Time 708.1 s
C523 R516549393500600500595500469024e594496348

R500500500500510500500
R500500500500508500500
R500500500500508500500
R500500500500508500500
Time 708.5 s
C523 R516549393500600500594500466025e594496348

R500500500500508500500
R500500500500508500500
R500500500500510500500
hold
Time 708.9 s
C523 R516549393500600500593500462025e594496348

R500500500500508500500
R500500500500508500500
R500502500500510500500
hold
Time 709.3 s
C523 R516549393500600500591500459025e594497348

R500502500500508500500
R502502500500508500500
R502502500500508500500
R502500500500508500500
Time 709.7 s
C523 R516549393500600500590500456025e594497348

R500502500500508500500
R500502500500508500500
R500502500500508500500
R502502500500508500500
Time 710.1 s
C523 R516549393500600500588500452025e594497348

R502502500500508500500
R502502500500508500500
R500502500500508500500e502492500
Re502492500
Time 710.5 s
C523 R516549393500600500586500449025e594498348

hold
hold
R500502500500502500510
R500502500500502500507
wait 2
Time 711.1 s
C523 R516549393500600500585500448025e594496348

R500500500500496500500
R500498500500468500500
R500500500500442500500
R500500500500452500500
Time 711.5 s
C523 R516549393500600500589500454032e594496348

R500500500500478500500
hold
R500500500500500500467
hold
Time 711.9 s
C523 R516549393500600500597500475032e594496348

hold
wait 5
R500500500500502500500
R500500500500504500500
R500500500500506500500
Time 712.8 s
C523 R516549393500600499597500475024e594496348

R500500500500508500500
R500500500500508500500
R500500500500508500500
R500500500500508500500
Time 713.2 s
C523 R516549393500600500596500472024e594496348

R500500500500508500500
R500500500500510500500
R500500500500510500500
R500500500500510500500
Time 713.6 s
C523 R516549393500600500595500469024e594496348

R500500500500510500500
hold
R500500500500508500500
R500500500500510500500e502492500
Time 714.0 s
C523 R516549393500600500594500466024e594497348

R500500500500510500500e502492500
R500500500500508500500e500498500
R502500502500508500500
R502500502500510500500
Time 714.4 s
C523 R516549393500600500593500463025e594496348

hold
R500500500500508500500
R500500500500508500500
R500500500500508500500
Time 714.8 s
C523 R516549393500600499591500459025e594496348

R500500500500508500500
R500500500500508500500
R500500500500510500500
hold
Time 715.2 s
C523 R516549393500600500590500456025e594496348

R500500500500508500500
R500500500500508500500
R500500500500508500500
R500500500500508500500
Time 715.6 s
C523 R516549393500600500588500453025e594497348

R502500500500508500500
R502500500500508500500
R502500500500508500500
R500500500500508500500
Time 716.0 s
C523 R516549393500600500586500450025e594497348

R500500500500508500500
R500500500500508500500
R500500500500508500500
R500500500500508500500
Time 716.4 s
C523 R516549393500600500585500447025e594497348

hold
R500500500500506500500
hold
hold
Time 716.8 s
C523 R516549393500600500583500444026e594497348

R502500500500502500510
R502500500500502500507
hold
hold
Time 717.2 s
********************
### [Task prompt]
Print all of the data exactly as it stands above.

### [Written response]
Time 708.1 s
C523 R516549393500600500595500469024e594496348

R500500500500510500500
R500500500500508500500
R500500500500508500500
R500500500500508500500
Time 708.5 s
C523 R516549393500600500594500466025e594496348

R500500500500508500500
R500500500500508500500
R500500500500510500500
hold
Time 708.9 s
C523 R516549393500600500593500462025e594496348

R500500500500508500500
R500500500500508500500
R500502500500510500500
hold
Time 709.3 s
C523 R516549393500600500591500459025e594497348

R500502500500508500500
R502502500500508500500
R502502500500508500500
R502500500500508500500
Time 709.7 s
C523 R516549393500600500590500456025e594497348

R500502500500508500500
R500502500500508500500
R500502500500508500500
R502502500500508500500
Time 710.1 s
C523 R516549393500600500588500452025e594497348

R502502500500508500500
R502502500500508500500
R500502500500508500500e502492500
Re502492500
Time 710.5 s
C523 R516549393500600500586500449025e594498348

hold
hold
R500502500500502500510
R500502500500502500507
wait 2
Time 711.1 s
C523 R516549393500600500585500448025e594496348

R500500500500496500500
R500498500500468500500
R500500500500442500500
R500500500500452500500
Time 711.5 s
C523 R516549393500600500589500454032e594496348

R500500500500478500500
hold
R500500500500500500467
hold
Time 711.9 s
C523 R516549393500600500597500475032e594496348

hold
wait 5
R500500500500502500500
R500500500500504500500
R500500500500506500500
Time 712.8 s
C523 R516549393500600499597500475024e594496348

R500500500500508500500
R500500500500508500500
R500500500500508500500
R500500500500508500500
Time 713.2 s
C523 R516549393500600500596500472024e594496348

R500500500500508500500
R500500500500510500500
R500500500500510500500
R500500500500510500500
Time 713.6 s
C523 R516549393500600500595500469024e594496348

R500500500500510500500
hold
R500500500500508500500
R500500500500510500500e502492500
Time 714.0 s
C523 R516549393500600500594500466024e594497348

R500500500500510500500e502492500
R500500500500508500500e500498500
R502500502500508500500
R502500502500510500500
Time 714.4 s
C523 R516549393500600500593500463025e594496348

hold
R500500500500508500500
R500500500500508500500
R500500500500508500500
Time 714.8 s
C523 R516549393500600499591500459025e594496348

R500500500500508500500
R500500500500508500500
R500500500500510500500
hold
Time 715.2 s
C523 R516549393500600500590500456025e594496348

R500500500500508500500
R500500500500508500500
R500500500500508500500
R500500500500508500500
Time 715.6 s
C523 R516549393500600500588500453025e594497348

R502500500500508500500
R502500500500508500500
R502500500500508500500
R500500500500508500500
Time 716.0 s
C523 R516549393500600500586500450025e594497348

R500500500500508500500
R500500500500508500500
R500500500500508500500
R500500500500508500500
Time 716.4 s
C523 R516549393500600500585500447025e594497348

hold
R500500500500506500500
hold
hold
Time 716.8 s
C523 R516549393500600500583500444026e594497348

R502500500500502500510
R502500500500502500507
hold
hold
Time 717.2 s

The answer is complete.